2) Unscripted (involuntary):

This is simply another way of saying “busted ass”.  By the time you realize you’re going to bust ass, it’s usually too late, and next thing you know, you’re on the floor. To simulate, I suggest having someone there to help practice, preferably on 2 feet.  They’ll be able to help simulate a real fall by slowly tipping your wheelchair back until your shoulder blades are touching the floor and you’re looking up at the ceiling.

They can gently tip your wheelchair back onto the floor, simulating a “busted ass” situation.

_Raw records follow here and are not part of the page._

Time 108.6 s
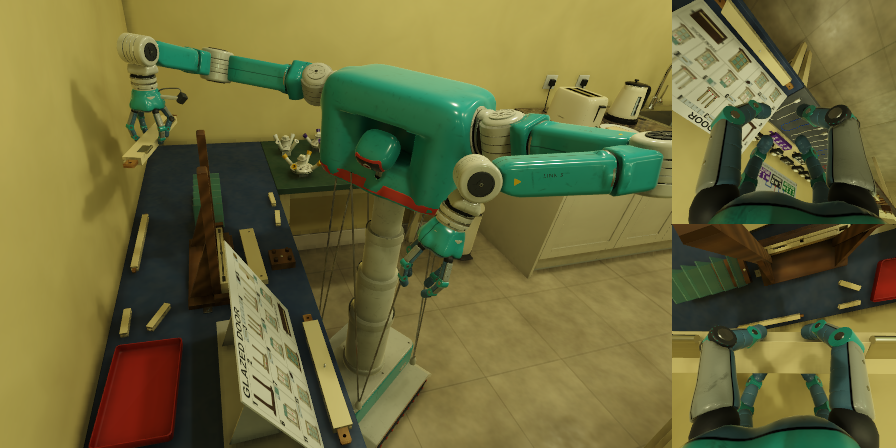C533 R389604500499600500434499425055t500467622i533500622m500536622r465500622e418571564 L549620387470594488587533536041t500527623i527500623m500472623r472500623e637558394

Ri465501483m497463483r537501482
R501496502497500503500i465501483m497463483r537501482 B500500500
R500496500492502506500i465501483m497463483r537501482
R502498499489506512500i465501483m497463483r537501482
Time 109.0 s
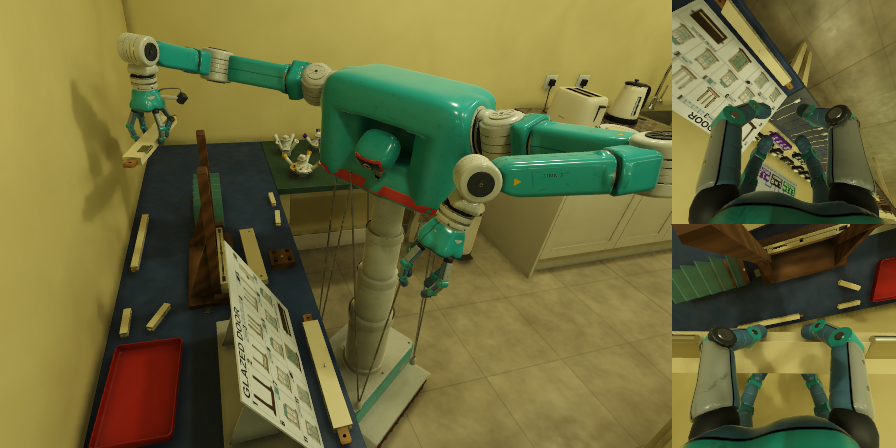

More importantly, if you end up stuck like a turtle on it’s back, they’ll be able to help you back into the wheelchair.  It’s extremely important to tuck your head forward when you practice flipping backward.  If the fall is a result of the wheelchair flipping back there is a decent chance you’ll hit your head on the ground.  If/when you ever fall, tuck your head forward to stop this from happening.  Becoming paralyzed sucks… Becoming paralyzed, then cracking your head open on the kitchen floor REALLY sucks….

I had only been paralyzed for 3-4 weeks the first time I busted ass.  I was still newly injured, living in-patient at Jackson Memorial Hospital in Miami, Florida.  Earlier the same day my physical therapist had taught me how to pop a wheelie up a street curb.  Later that evening I was rolling to dinner with my mother and girlfriend at the time.  The hospital had a decent cafeteria, which was in the building next-door.  On the way, I spotted a street curb…  Feeling bold and confident, I told them both to “watch this”…  I rolled quickly toward the curb, popped a wheelie, slammed my front wheels on top of the curb… My back wheels lifted off the ground, but never made it to the top of the curb… The Result:  With momentum, my back wheels came back down toward the ground in front of the curb.  They hit the ground and I was flipped backward out of the wheelchair.  I had never been on the floor in this situation, and was unable to get back into the wheelchair on my own.  Luckily a doctor passing by offered his assistance, basically picking me up and placing me in my wheelchair.  The feeling I had was a depressing helpless one.  I promised myself, if physically possible, I would never feel dependent and/or helpless again.  Alone in my hospital room the next day I practiced transferring from the floor into my wheelchair for 3 hours straight.  I didn’t stop practicing until I knew the helpless feeling was gone.  From that day forward I never asked nor needed help getting in my wheelchair, regardless of the situation.